Reading the Grafana dashboard
When the Subgraph Radio Grafana dashboard has been set up, it offers 6 panels:
POI Comparison Overview
At a glance, you can see the number of matching and diverging subgraphs. These two gauges update to reflect the results continiously after each comparison. The reason these are gauges and not counters is because a subgraph's comparison result can change between POI comparison events, for instance you might have a diverging public POI for a given subgraph on block X, but then at block Y it could be matching with the consensus public POI, in that case is would change groups, the number of divergent subgraphs would decrement and the number of matching subgraphs would increment.
Message stats
This includes the validated messages per minute, as well as the total cached messages in the store.
Number of Gossiping Indexers per Subgraph
This panel shows how many Indexers are actively sending public POIs for the subgraphs that you're interested in. This view can be filtered by a specific subgraph.
POI Comparison Results
This is the most insightful and important panel. The data in it is coming directly from the HTTP server's GraphQL endpoint. It shows the most recent comparison results for each subgraph that is being actively cross-checked, as well as the block for which that comparison happened.
The Count Ratio shows the ratio of unique senders that have attested to a public POI for that subgraph on that block. For instance 3:1:1*
means that there are three distinct public POIs that were compared. It also means there are four Indexers attesting to public POIs that is different that the locally generated public POI, three of them attest to the same POI and the third Indexer attests to a different one, but none of those two POIs match the locally generated one. If it's 3*:1
it means that the local POI matches with the most often attested POI (highest sender count), meaning that the local Indexer is in that group of three Indexers, and there is one other Indexer who has sent a different POI. If it's 4*
it means that there are four Indexers attesting to a given POI and all four POIs are the same (the local one included). The count that has a *
sign is where the local attestation is.
Another possible ratio value is 3:0*
, the 0*
here represents that there is no local public POI, generated for this subgraph on this block (this might happen due to a lot of reasons, one of them being that the subgraph isn't fully synced).

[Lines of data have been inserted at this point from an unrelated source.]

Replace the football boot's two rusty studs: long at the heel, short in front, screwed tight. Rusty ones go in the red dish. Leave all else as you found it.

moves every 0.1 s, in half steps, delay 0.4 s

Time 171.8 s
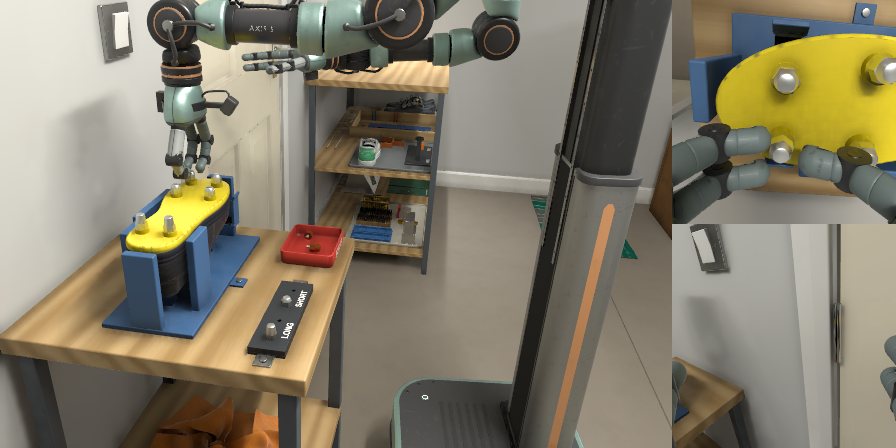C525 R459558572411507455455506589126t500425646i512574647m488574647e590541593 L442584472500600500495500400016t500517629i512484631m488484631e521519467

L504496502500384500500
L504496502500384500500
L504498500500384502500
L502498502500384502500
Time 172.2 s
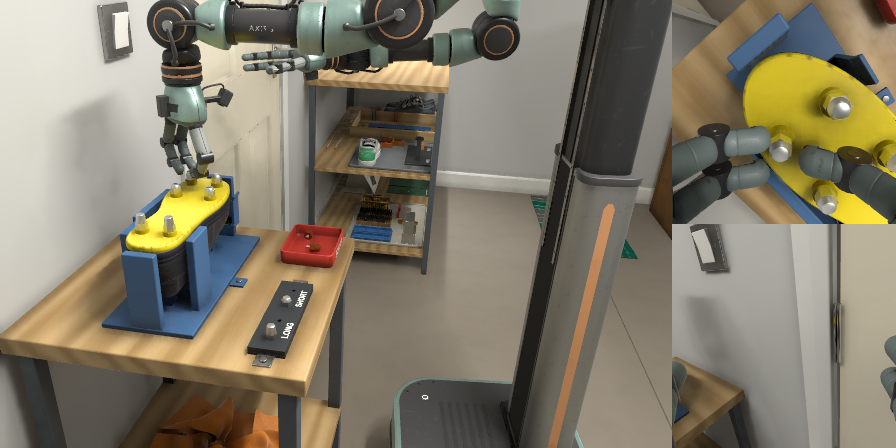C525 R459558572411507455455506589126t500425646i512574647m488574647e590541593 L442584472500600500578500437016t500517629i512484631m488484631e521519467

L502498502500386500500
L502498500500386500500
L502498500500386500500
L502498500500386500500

The Stake Ratio is similar to the Count Ratio, but POIs are grouped by stake, so 11686531*
means that that is the combined stake backing the public POI for that subgraph on that block (the local Indexer stake is included) where as for example 44141361*:651361
would mean that there are two distinct POIs and hence two different sender groups, and these two stake values are the aggregated stake values behind each of those POIs. The *
on the first one means that the local Indexer's stake is attesting to the same public POIs and the local stake is included in that value. Similar to the Count Ratio, if there's a 0*
, for instance - 44141361:0*
, it means that there is no local public POI, generated for this subgraph on this block (therefore there is no attesting stake from the local Indexer).
Function Call Stats
Shows insights into the frequency of different functions running in the Radio, it helps convey a sense of how often/how many times certain events have happened, like POI comparison, processing a validated message, sending a message, and more.
Number of diverged subgraphs
Count of diverged subgraphs and how it's changed over time.
Locally tracked Public POIs
Number of locally generated public POIs for all of the subgraphs that are actively being cross-checked.